It’s not a new point to make, to say that ideology is a substitute for religion, a paltry and clumsy and culture-ruining substitute. But it is also a substitute for any coherent system of thought that addresses the realities around us, full of bold and healthy things that resist reduction. One boy hanging over the rail of a bridge to spit into the creek defies every feminist who ever lived. One farmer staying up in the dead of night to see to his cow in labor puts the collective to shame. But how can you tell when you are ruled by that special kind of madman called the ideologue?

I’ll give one sign. It’s more than that the answers to all questions are decided beforehand. It’s that there are many questions you are not permitted to ask.

You could not come up with a question about reality or about the Christian faith that Thomas Aquinas, in his Summa Theologica and his Summa Contra Gentiles, did not ask, providing stronger arguments against his positions than his opponents then or now could themselves express. Such was the saint’s immense confidence. But though the ideologue may appear confident, something in him, or some guardian spirit whispering the truth into his ear, tells him that his Kremlin is built of sticks and chalk. The next breeze may send the whole thing tumbling down. Hence his terror of questions.
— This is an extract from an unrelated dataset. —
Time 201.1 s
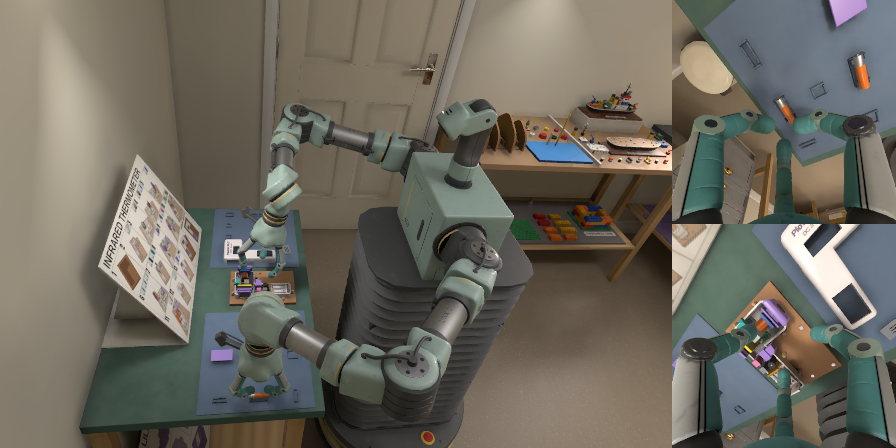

Let me give a few examples.

“If the world is growing a little warmer, why should we assume that that is a bad thing? Wouldn’t it shift many millions of acres of naturally rich soil into the category of the arable, in Canada and Russia? And elsewhere in the temperate regions, wouldn’t crop yields increase?”

I don’t know the answer to that question. My point is that it is an obvious question to ask, and no one is asking it. Vikings used to grow grain on the coasts of Greenland. We have testamentary and forensic evidence to prove it. Were those bad centuries for Greenland?
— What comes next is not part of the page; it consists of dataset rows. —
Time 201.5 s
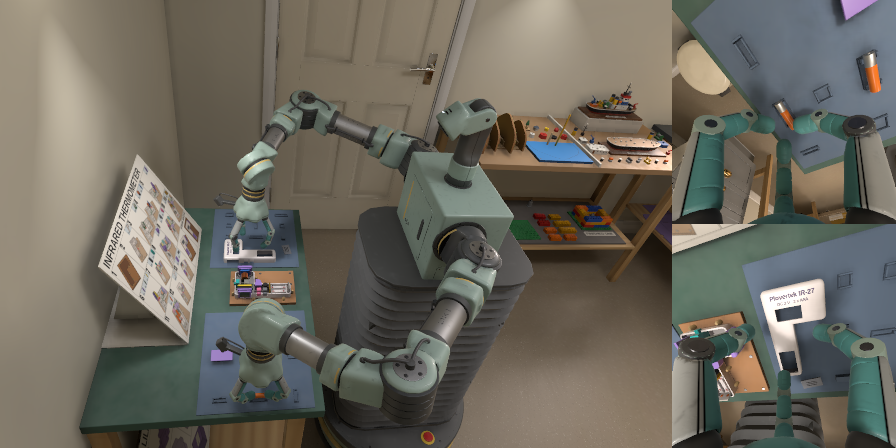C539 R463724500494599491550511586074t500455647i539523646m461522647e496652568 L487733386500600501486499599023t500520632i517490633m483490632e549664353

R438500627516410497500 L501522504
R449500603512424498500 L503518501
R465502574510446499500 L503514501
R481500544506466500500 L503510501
“Does the presence of women in the military, especially in combat units, make the army more effective—more likely to win wars quickly and decisively, with least risk to life and limb? How is that possible, when the women are exceeded in strength and speed by mere teenage boys?”

That question was asked, I recall, more than 20 years ago, but it was evaded, and there is no way that you can ask it in the current military without risking your job. If you are a public figure and you ask it, you will be held up to national disgrace as a misogynist. Yet the question is obvious. You can have your own politics. You cannot have your own physics.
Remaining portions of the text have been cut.